Published in final edited form as: Gastroenterology. 2020 Apr 11;159(2):624–638.e9. doi: 10.1053/j.gastro.2020.03.075

Figure 3. Cholestatic injury causes activation and proliferation of Gli1+ PMCs around hilar ducts.

Figure 3.

(A) Experimental scheme. Tamoxifen was administered daily for 4 doses, followed by a 10 day washout.

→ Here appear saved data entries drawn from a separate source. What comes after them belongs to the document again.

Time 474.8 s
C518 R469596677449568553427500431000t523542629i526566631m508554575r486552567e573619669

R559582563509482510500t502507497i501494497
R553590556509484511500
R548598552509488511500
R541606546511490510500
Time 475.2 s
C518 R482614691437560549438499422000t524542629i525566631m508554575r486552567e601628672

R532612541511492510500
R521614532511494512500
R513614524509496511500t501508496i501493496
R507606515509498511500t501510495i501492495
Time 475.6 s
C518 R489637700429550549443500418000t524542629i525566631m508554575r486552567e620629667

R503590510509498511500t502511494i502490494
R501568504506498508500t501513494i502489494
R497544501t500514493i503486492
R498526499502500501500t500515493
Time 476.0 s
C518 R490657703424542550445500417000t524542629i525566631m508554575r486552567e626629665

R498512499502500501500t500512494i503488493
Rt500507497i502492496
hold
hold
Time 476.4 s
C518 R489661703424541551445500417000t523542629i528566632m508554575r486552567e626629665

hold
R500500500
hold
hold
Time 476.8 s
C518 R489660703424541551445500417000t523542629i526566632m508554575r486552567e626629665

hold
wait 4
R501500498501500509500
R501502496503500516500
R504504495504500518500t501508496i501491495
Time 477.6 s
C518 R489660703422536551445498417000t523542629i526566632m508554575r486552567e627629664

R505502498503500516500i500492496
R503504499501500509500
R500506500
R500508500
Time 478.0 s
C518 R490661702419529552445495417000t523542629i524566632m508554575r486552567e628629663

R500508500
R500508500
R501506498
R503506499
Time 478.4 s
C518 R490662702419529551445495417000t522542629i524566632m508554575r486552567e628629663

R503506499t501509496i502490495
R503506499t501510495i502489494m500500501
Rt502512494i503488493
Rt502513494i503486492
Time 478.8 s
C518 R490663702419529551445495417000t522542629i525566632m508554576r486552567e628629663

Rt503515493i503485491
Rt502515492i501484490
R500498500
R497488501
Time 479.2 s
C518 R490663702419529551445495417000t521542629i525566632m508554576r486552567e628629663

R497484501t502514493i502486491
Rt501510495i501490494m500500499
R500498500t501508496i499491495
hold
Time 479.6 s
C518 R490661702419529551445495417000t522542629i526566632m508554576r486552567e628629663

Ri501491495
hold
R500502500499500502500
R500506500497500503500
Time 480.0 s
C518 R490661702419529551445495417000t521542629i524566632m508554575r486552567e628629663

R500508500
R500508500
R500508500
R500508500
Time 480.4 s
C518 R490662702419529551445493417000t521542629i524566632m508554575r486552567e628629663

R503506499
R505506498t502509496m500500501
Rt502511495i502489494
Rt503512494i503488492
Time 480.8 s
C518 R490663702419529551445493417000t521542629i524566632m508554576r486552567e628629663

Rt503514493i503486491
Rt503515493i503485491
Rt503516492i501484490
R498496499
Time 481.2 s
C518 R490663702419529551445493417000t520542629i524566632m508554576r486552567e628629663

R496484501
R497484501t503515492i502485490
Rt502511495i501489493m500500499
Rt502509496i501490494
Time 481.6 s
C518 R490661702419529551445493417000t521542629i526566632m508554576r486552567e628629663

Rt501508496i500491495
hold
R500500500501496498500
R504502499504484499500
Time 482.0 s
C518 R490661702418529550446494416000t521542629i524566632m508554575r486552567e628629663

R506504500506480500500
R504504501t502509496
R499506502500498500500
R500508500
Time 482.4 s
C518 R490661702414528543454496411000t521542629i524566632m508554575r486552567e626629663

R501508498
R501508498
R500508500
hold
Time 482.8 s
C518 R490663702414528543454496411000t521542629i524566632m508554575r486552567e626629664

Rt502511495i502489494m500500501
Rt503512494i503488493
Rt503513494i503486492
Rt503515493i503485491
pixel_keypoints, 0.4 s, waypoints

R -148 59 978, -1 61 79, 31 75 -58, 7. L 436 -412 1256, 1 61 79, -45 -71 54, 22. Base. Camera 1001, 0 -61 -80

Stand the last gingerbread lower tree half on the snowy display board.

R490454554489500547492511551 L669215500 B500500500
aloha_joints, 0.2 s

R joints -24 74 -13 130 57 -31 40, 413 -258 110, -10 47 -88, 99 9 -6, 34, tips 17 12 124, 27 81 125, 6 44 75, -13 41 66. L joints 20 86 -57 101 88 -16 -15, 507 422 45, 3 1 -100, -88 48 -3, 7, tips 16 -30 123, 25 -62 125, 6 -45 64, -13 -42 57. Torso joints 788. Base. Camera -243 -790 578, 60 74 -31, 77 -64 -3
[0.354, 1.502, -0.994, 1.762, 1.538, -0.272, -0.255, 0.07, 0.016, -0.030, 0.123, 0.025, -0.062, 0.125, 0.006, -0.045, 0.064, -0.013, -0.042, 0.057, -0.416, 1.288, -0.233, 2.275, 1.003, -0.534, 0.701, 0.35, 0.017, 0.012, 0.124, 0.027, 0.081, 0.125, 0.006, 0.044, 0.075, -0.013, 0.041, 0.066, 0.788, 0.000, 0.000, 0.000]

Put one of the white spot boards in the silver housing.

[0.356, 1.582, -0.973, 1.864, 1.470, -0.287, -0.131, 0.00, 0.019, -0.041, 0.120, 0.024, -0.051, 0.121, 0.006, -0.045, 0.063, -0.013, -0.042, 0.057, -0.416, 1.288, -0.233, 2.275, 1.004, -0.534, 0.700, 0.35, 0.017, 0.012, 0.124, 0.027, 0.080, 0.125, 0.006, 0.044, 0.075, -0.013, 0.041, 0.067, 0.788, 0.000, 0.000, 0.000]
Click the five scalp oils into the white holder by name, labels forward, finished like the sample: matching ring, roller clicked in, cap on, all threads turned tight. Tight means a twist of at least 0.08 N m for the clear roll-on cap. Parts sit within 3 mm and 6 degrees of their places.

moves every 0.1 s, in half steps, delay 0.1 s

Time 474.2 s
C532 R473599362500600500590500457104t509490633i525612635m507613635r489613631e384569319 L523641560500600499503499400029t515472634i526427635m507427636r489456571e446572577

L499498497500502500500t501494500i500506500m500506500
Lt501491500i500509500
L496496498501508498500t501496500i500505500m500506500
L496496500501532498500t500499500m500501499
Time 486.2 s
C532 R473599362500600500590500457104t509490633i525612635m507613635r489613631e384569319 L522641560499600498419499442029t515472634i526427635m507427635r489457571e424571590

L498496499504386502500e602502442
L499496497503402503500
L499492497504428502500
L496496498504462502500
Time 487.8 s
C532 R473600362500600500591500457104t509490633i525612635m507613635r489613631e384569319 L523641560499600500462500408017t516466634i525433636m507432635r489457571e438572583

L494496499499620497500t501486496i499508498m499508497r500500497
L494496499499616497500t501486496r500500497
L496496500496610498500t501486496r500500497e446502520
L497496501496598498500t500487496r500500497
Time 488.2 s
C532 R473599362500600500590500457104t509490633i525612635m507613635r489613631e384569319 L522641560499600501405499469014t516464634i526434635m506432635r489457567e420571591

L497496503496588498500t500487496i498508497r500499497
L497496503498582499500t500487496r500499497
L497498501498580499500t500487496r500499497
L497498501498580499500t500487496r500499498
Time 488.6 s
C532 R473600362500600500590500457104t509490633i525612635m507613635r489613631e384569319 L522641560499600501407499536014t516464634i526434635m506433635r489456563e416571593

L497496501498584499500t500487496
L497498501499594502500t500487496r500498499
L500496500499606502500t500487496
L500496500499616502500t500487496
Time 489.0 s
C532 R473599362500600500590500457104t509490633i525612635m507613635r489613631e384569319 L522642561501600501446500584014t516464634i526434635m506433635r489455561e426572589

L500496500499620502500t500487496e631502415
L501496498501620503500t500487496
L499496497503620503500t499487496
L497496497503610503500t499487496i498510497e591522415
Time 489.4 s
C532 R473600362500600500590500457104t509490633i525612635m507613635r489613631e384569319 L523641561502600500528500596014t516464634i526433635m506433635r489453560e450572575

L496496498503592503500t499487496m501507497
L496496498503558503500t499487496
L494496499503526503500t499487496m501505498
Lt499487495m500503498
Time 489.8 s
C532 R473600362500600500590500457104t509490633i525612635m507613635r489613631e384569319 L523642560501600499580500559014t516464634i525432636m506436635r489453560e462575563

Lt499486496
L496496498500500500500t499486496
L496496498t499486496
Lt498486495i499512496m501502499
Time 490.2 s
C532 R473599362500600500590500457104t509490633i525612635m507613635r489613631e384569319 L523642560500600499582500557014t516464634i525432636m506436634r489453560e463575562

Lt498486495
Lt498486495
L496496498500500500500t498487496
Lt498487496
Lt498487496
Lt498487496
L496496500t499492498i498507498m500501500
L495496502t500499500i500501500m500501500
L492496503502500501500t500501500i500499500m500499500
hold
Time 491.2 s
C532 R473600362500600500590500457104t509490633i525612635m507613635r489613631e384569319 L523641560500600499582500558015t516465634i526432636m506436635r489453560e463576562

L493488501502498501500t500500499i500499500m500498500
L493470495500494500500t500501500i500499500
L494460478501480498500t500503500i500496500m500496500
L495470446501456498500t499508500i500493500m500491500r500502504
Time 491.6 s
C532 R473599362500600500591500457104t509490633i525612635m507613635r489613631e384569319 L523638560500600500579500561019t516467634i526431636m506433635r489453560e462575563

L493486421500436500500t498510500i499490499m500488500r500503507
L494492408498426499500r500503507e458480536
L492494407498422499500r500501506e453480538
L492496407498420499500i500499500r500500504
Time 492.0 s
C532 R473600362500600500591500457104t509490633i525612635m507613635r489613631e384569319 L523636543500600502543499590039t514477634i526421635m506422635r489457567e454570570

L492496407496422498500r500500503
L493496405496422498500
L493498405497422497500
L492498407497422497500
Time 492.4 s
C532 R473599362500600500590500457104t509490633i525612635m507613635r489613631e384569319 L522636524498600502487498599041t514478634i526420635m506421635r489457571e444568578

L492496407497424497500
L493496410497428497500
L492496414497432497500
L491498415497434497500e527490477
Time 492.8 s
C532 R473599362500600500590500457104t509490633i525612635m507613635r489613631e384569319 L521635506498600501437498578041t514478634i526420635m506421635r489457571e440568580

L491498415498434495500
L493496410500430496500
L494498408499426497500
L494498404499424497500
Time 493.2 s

Subsequently, animals underwent the described injuries and were analyzed at the indicated timepoint. (B) α-SMA was strongly induced within Gli1+ PMCs 5 days post BDL, particularly within mesenchymal cells adjacent to cholangiocytes. (C, D) Zoom of dash box in (B), where Gli1+ PMCs are seen to colocalize with α-SMA. (E) Desmin was induced within Gli1+ PMCs 5 days post BDL in a similar pattern to α-SMA. (F, G) Zoom of dash box in (B), where Gli1+ PMCs are seen to colocalize with desmin. (H, I) Quantification of the percentages of Gli1+ PMCs that are positive for α-SMA (H) or desmin (I). (J) Gli1+ PMCs incorporate EdU 5 days post BDL (arrowhead). (K) Gli1+ PMCs do not show EdU incorporation after CCL4. (L) Percentage of Gli1+ EdU+ PMCs 5 days post BDL and 28 days post CCL4. (M, N) After 21 days of 0.1% DDC diet, large ducts have numerous layers of Gli1+ PMCs, with desmin and α-SMA restricted primarily to the innermost layer of mesenchymal cells (n = 4 for all experiments). ***P<0.001; **P<0.05. Scale bars, 100 μm.